Fionn Dunne is Chair in Micromechanics and holds the Royal Academy of Engineering/Rolls-Royce Research Chair at Imperial. His research is in the fundamentals of deformation and failure particularly relating to hcp polycrystal and Ni alloys and includes experiment, characterisation, computational crystal plasticity and discrete dislocation plasticity. Applications include micro-deformation, fatigue crack nucleation, microstructure-sensitive crack growth, and polycrystal sonics for NDE.
 
But care homes are precisely the places where we don't do herd immunity (if such a thing exists). Nearly every country in Europe fucked up protecting the elderly who are clearly highly vulnerable. Among the wider population the risks seem much much lower and might well be out-balanced by the costs of the current strategy. I'm not sure why people get so angry about this - it's just a fairly standard attempt to try and get the costs and benefits balanced.

But "the wider population" includes many people who were, or probably ought to have been shielding. The whole point is it's impossible to divide society into segments and lock one group up and everyone else can get on with life unaffected because a really high percentage of our population has underlying health conditions. We can already see that transmission amoung the young and 'healthy' invariably ends up travelling up the age ranges, because we don't live in isolation from one another.

No one wants another lockdown. But they work to put the breaks on when covid gets too far ahead of us. The NHS is largely running routine appointments, and is far better prepared to deliver them remotely if needed over the winter.

The only demonstrable way to get ahead of this bloody thing long term is to test test test and trace trace trace, to offer generous furlough and sickness compensation, and these also help with all the other concerns we have about mental health and isolation. I work in mental health, I really fear what a lockdown in winter would bring. But I've also spent the past few months assessing people with PTSD from their time in ICU, massive physical and mental health problems with long covid, and those who were bereaved. I want to avoid that too.
 
One guy who signed the letter is a professor of micromechanics. A top, top epidemiologist. One of the best.

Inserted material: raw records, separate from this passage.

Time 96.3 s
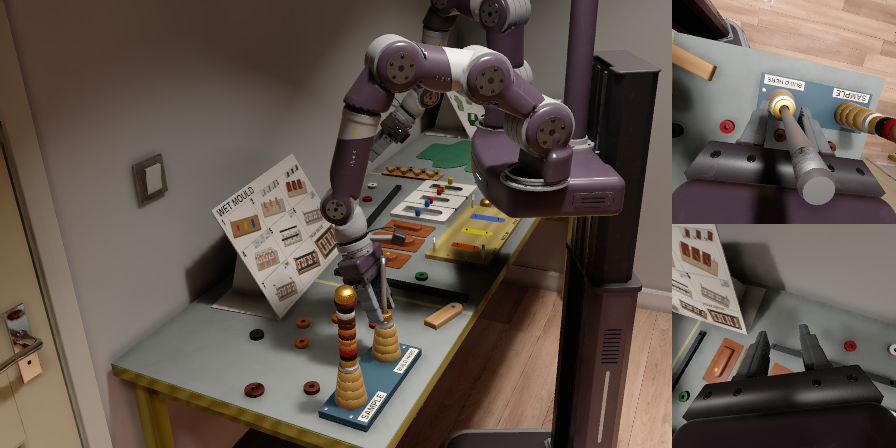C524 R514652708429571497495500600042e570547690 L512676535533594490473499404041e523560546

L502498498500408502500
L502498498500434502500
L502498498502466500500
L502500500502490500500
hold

Fionn Dunne is Chair in Micromechanics and holds the Royal Academy of Engineering/Rolls-Royce Research Chair at Imperial. His research is in the fundamentals of deformation and failure particularly relating to hcp polycrystal and Ni alloys and includes experiment, characterisation, computational crystal plasticity and discrete dislocation plasticity. Applications include micro-deformation, fatigue crack nucleation, microstructure-sensitive crack growth, and polycrystal sonics for NDE.
So that's indicative that Gupta is a lone voice among epidemiologists?